BlackwellCapabilities describes SM100+-class GPU features.

func DetectBlackwellCapabilities ¶

func DetectBlackwellCapabilities(gen GPUGeneration) *BlackwellCapabilities

DetectBlackwellCapabilities returns the Blackwell feature set for SM100+ GPUs. Returns nil if the generation is not Blackwell.

type CostModel ¶

type CostModel struct {
	// TransferBandwidth is the device-to-device transfer rate in bytes/sec.
	// Defaults to 16 GB/s (PCIe Gen4 x16) if zero.
	TransferBandwidth float64
}

CostModel estimates the execution time of an Op on a given device.

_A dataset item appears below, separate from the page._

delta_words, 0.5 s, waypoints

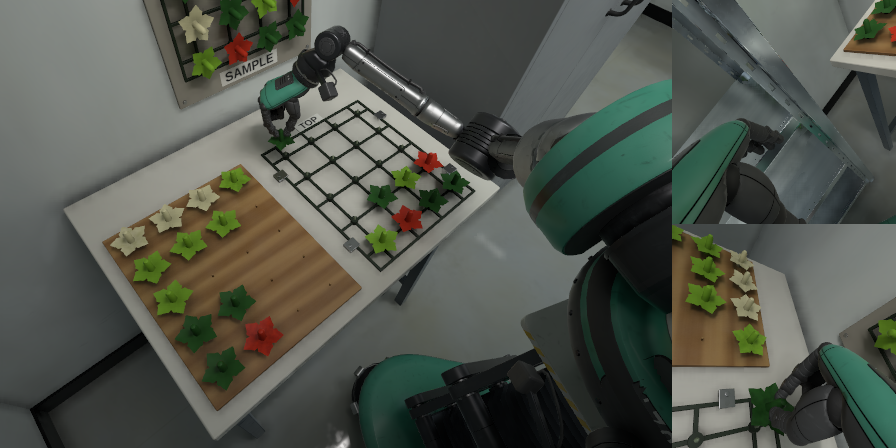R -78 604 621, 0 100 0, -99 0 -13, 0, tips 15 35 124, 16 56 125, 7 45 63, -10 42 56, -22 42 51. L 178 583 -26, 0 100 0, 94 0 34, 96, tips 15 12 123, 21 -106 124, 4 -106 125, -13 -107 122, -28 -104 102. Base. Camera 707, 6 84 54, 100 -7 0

func (*CostModel) EstimateTimeNs ¶

func (cm *CostModel) EstimateTimeNs(op *Op, dev *DeviceCapability) float64

EstimateTimeNs returns the estimated execution time in nanoseconds for the given op on the given device.

func (*CostModel) TransferCostNs ¶

func (cm *CostModel) TransferCostNs(memoryBytes int64, srcIsGPU, dstIsGPU bool) float64

TransferCostNs estimates the data transfer cost in nanoseconds for moving an op's data from one device to another.

type DeviceAssignment ¶

type DeviceAssignment struct {
	// Op is the operation being assigned.
	Op Op

	// DeviceID is the ID of the device this op is assigned to.
	DeviceID string

	// EstimatedTimeNs is the estimated execution time in nanoseconds.
	EstimatedTimeNs float64

	// TransferCostNs is the estimated data transfer overhead in nanoseconds.
	TransferCostNs float64
}

DeviceAssignment maps an op to a device with its estimated execution cost.

type DeviceCapability ¶

type DeviceCapability struct {
	// ID uniquely identifies this device (e.g. "cpu:0", "cuda:0", "cuda:1").
	ID string

	// Profile is the underlying hardware profile for this device.
	Profile *HardwareProfile

	// FLOPS is the estimated peak floating-point operations per second.
	FLOPS float64

	// MemoryBandwidth is the estimated memory bandwidth in bytes per second.
	MemoryBandwidth float64

	// AvailableMemory is the usable memory in bytes for tensor storage.
	AvailableMemory int64

	// IsGPU is true when this device is a GPU accelerator.
	IsGPU bool
}

DeviceCapability wraps a HardwareProfile with computed performance estimates.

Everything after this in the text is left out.